2017/745_AnnexI  _ II_III_ IV_ V_ VI_ VII_ VIII_IX_X_XI_XII_XIII_XIV_XV_XVI_XVII

CHAPTER VII
POST-MARKET SURVEILLANCE, VIGILANCE AND MARKET SURVEILLANCE
SECTION 1
Post-market surveillance

Article 83
Post-market surveillance system of the manufacturer

1.   For each device, manufacturers shall plan, establish, document, implement, maintain and update a post-market surveillance system in a manner that is proportionate to the risk class and appropriate for the type of device. That system shall be an integral part of the manufacturer's quality management system referred to in Article 10(9).

2.   The post-market surveillance system shall be suited to actively and systematically gathering, recording and analysing relevant data on the quality, performance and safety of a device throughout its entire lifetime, and to drawing the necessary conclusions and to determining, implementing and monitoring any preventive and corrective actions.

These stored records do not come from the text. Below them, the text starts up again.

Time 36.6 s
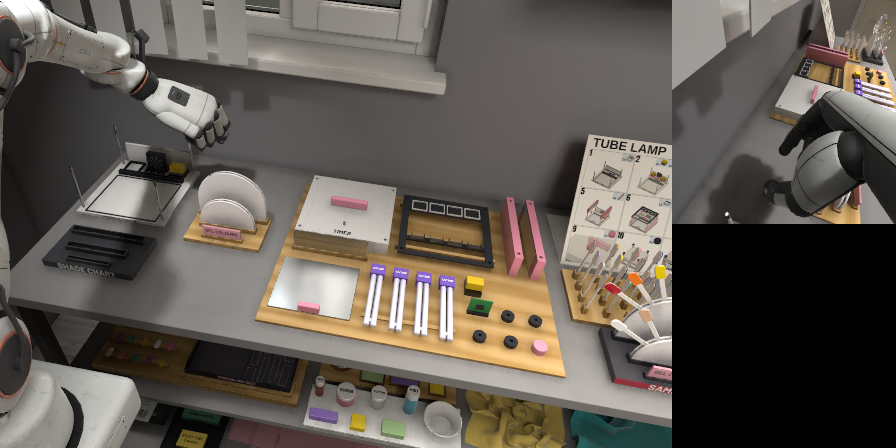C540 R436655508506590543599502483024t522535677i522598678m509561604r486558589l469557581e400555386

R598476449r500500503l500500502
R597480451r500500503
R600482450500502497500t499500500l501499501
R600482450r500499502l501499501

3.   Data gathered by the manufacturer's post-market surveillance system shall in particular be used:

(a)

to update the benefit-risk determination and to improve the risk management as referred to in Chapter I of Annex I;

(b)

to update the design and manufacturing information, the instructions for use and the labelling;

(c)

to update the clinical evaluation;

(d)

to update the summary of safety and clinical performance referred to in Article 32;

(e)

for the identification of needs for preventive, corrective or field safety corrective action;

(f)

for the identification of options to improve the usability, performance and safety of the device;

(g)

when relevant, to contribute to the post-market surveillance of other devices; and

(h)

to detect and report trends in accordance with Article  88.

The technical documentation shall be updated accordingly.

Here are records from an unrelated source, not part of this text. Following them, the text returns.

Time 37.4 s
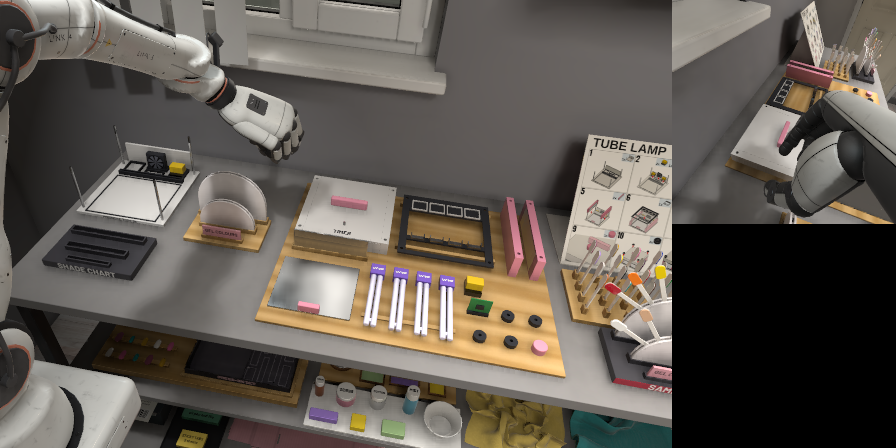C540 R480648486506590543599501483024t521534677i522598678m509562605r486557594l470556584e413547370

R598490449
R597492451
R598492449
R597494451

4.   If, in the course of the post-market surveillance, a need for preventive or corrective action or both is identified, the manufacturer shall implement the appropriate measures and inform the competent authorities concerned and, where applicable, the notified body. Where a serious incident is identified or a field safety corrective action is implemented, it shall be reported in accordance with Article 87.

Article 84
Post-market surveillance plan

The post-market surveillance system referred to in Article  83 shall be based on a post-market surveillance plan, the requirements for which are set out in Section 1.1 of Annex III. For devices other than custom-made devices, the post-market surveillance plan shall be part of the technical documentation specified in Annex II.

 

Article 85
Post-market surveillance report

Manufacturers of class I devices shall prepare a post-market surveillance report summarising the results and conclusions of the analyses of the post-market surveillance data gathered as a result of the post-market surveillance plan referred to in Article 84 together with a rationale and description of any preventive and corrective actions taken. The report shall be updated when necessary and made available to the competent authority upon request.